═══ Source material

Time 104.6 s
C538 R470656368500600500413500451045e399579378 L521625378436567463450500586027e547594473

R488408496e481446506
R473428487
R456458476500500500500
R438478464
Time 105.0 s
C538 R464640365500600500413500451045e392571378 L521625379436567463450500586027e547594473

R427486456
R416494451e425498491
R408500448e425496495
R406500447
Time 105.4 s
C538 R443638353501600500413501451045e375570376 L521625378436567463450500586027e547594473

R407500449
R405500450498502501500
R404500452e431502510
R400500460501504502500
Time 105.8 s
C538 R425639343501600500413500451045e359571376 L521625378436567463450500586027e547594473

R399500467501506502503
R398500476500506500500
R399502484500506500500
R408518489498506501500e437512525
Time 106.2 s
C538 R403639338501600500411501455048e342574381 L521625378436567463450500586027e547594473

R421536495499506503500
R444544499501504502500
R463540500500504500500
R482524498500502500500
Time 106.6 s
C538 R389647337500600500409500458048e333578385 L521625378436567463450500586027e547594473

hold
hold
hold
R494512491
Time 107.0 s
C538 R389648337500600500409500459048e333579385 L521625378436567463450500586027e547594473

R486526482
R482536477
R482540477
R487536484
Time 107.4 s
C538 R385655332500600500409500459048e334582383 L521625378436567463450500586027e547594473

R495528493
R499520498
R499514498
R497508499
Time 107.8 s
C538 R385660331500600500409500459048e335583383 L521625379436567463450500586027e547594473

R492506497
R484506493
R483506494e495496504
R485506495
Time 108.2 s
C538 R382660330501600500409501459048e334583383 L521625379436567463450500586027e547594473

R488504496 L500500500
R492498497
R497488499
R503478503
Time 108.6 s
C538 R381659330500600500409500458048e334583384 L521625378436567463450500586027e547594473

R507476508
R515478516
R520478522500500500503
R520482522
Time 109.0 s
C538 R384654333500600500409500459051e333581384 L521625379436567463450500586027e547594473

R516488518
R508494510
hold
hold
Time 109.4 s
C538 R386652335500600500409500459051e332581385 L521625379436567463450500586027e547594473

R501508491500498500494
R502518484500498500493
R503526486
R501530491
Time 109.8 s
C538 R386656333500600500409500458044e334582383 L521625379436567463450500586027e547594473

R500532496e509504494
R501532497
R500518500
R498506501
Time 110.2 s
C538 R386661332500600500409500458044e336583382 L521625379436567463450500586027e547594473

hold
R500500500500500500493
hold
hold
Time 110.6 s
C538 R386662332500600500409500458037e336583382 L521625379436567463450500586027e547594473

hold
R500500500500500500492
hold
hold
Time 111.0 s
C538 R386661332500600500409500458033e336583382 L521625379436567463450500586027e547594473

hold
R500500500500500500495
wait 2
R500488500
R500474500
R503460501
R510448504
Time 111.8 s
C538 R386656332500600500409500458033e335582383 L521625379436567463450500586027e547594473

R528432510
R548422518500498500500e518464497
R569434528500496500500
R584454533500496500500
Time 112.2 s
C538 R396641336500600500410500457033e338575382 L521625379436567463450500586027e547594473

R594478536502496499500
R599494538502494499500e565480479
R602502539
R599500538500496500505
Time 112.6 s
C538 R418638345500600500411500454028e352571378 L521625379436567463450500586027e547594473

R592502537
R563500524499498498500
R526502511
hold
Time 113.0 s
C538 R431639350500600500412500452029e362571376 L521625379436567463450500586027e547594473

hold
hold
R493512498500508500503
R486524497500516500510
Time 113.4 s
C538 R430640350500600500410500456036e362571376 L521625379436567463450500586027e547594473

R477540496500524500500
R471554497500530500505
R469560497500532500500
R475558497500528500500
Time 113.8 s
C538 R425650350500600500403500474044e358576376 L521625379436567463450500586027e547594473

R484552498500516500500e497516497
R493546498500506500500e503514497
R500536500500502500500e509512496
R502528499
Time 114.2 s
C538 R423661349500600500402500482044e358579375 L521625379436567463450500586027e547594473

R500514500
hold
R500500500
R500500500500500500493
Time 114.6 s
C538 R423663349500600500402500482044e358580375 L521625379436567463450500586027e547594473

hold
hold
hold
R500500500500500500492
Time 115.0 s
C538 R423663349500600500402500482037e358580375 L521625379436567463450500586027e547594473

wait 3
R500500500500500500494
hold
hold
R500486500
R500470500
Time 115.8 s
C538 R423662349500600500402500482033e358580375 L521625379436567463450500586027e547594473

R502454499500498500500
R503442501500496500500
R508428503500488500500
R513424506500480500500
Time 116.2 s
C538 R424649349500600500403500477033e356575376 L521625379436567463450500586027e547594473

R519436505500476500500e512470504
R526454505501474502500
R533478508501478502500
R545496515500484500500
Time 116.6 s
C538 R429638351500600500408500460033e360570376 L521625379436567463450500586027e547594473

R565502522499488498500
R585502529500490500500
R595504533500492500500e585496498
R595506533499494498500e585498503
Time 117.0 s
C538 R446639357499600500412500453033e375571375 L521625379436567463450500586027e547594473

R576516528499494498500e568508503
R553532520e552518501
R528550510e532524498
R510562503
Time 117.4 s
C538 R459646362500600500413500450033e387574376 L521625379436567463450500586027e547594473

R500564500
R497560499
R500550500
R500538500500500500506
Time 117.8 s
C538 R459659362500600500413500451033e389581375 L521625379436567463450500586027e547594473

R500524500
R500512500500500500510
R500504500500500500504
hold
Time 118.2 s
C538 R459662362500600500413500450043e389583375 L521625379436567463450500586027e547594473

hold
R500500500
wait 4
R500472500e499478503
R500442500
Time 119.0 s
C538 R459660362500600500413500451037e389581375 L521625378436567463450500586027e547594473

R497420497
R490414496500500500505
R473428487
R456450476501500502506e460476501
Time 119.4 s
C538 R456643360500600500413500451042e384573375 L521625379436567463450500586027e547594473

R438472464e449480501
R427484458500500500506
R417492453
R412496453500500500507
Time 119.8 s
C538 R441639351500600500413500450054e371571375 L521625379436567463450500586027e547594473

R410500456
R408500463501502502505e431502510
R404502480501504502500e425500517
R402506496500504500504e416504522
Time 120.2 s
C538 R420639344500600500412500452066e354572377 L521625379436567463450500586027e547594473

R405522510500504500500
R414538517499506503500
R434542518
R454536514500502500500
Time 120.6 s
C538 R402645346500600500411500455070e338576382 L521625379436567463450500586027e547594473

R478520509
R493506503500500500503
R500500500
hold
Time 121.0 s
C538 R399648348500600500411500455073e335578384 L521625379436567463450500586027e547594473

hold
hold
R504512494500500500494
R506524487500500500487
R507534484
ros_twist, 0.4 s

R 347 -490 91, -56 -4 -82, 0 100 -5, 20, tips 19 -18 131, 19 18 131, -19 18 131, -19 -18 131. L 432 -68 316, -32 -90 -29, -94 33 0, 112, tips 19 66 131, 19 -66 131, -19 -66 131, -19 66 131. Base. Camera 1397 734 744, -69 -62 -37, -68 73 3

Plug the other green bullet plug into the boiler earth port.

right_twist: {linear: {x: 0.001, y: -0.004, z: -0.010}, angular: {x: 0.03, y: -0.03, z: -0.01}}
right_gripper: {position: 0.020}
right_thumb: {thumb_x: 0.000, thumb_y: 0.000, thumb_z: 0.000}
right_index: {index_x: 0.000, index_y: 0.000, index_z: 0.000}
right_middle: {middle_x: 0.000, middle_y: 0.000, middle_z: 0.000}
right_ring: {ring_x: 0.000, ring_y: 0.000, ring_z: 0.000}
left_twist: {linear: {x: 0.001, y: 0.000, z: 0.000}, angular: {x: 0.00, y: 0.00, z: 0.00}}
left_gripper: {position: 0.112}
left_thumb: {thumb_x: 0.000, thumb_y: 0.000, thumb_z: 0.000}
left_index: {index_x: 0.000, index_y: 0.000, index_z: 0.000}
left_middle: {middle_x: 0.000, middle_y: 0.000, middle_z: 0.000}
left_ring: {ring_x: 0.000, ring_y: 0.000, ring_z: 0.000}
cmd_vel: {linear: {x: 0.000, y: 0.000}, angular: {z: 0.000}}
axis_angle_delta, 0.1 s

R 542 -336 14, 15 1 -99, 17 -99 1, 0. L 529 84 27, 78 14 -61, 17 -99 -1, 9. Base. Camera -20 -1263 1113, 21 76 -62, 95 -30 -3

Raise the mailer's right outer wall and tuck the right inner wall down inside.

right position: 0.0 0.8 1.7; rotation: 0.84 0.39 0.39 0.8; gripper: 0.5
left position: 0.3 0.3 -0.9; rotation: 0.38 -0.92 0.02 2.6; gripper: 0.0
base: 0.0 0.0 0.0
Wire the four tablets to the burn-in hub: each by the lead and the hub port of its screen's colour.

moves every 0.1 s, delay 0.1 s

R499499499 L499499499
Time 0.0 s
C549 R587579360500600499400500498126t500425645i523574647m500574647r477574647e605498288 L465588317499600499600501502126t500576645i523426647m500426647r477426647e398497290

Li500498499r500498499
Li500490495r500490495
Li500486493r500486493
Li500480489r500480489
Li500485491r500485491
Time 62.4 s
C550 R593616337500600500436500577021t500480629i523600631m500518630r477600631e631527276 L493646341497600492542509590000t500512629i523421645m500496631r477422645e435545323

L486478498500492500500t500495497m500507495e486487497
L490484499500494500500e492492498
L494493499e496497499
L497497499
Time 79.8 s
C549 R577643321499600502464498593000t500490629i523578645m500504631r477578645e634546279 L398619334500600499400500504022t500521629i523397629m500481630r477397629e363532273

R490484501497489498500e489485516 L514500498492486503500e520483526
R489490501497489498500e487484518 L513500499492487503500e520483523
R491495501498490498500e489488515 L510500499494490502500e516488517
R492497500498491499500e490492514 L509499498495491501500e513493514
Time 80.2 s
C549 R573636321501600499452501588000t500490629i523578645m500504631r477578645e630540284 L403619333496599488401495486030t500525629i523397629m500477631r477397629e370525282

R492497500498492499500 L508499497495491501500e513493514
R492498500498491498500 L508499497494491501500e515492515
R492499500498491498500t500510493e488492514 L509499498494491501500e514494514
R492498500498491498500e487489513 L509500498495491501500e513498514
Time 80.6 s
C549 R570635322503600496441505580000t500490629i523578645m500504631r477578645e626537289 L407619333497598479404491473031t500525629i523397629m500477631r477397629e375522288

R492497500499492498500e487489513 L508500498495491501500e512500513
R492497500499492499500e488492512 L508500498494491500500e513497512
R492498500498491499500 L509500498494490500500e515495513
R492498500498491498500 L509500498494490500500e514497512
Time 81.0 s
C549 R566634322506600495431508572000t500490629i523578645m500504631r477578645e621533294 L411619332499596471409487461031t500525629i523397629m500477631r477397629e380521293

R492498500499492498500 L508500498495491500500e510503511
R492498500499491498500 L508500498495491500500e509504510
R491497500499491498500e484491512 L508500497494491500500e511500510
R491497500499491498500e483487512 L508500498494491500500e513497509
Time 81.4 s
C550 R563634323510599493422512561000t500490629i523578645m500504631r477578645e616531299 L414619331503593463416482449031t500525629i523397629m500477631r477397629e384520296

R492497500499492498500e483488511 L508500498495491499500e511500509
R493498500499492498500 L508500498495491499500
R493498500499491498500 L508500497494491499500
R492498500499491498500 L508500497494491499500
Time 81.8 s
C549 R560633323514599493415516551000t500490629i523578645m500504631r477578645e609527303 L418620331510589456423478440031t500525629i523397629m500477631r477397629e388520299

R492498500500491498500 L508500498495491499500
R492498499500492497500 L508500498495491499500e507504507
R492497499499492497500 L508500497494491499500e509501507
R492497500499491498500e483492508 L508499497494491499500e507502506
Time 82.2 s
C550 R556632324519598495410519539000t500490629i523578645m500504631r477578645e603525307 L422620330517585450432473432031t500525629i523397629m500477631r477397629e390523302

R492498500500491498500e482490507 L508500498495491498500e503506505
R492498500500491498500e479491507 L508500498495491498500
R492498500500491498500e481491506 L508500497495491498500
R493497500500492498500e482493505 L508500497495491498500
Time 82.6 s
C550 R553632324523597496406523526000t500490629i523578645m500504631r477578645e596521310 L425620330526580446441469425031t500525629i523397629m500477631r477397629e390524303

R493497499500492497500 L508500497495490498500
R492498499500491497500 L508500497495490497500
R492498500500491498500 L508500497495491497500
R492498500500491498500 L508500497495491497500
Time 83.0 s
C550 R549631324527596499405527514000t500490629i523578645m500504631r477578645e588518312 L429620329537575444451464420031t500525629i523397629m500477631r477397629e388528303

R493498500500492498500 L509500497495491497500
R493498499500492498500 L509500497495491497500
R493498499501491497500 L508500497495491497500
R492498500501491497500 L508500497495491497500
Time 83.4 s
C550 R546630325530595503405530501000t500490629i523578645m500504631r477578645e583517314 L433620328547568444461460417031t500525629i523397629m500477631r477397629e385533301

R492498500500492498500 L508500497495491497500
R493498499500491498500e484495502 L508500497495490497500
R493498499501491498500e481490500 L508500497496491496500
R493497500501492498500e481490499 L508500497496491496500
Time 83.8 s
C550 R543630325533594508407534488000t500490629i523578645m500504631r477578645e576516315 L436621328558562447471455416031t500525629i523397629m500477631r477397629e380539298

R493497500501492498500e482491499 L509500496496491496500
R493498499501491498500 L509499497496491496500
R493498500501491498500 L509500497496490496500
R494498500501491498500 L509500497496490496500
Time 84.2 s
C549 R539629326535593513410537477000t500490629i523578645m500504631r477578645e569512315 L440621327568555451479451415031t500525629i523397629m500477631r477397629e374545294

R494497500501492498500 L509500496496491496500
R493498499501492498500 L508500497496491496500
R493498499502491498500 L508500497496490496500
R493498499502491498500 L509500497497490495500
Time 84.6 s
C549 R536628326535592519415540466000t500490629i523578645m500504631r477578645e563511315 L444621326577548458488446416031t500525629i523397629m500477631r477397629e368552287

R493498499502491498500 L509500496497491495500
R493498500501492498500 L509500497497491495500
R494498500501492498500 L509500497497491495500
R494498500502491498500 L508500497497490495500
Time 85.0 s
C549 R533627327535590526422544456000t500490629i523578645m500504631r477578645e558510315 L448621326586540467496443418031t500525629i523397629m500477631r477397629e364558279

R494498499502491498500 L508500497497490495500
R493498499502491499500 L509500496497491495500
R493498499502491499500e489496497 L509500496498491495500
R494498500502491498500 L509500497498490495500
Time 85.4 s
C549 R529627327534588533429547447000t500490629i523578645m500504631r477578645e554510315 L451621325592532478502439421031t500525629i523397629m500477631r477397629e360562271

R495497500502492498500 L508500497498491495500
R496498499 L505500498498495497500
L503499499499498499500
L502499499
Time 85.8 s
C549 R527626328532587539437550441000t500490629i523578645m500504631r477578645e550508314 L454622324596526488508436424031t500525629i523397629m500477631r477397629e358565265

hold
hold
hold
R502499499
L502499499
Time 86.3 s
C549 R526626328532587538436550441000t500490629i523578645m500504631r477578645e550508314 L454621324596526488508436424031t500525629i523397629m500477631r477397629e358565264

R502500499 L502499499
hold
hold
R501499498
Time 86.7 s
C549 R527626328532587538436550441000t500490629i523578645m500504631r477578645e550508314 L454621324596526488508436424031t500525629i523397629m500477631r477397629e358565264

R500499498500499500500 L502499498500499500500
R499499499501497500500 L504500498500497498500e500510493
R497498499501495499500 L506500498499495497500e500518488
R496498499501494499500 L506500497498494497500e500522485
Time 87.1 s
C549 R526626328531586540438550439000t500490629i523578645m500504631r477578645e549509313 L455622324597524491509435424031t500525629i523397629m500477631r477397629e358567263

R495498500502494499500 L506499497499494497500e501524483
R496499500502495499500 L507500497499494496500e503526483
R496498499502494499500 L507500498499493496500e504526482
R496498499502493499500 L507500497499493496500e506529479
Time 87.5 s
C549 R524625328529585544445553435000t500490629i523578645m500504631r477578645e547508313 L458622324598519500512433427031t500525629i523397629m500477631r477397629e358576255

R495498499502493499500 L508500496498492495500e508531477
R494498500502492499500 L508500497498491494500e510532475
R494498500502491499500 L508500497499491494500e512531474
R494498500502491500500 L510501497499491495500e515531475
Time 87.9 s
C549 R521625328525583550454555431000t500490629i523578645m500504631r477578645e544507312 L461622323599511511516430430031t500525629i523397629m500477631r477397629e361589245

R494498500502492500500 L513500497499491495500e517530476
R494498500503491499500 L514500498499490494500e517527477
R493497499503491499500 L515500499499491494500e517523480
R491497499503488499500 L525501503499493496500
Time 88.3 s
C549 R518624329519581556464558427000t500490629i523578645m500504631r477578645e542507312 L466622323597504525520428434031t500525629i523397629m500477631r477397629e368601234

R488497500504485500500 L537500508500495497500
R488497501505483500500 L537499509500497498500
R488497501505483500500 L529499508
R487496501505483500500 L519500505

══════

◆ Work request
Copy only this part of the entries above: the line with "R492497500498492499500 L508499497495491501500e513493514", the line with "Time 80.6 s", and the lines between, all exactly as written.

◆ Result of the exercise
R492497500498492499500 L508499497495491501500e513493514
R492498500498491498500 L508499497494491501500e515492515
R492499500498491498500t500510493e488492514 L509499498494491501500e514494514
R492498500498491498500e487489513 L509500498495491501500e513498514
Time 80.6 s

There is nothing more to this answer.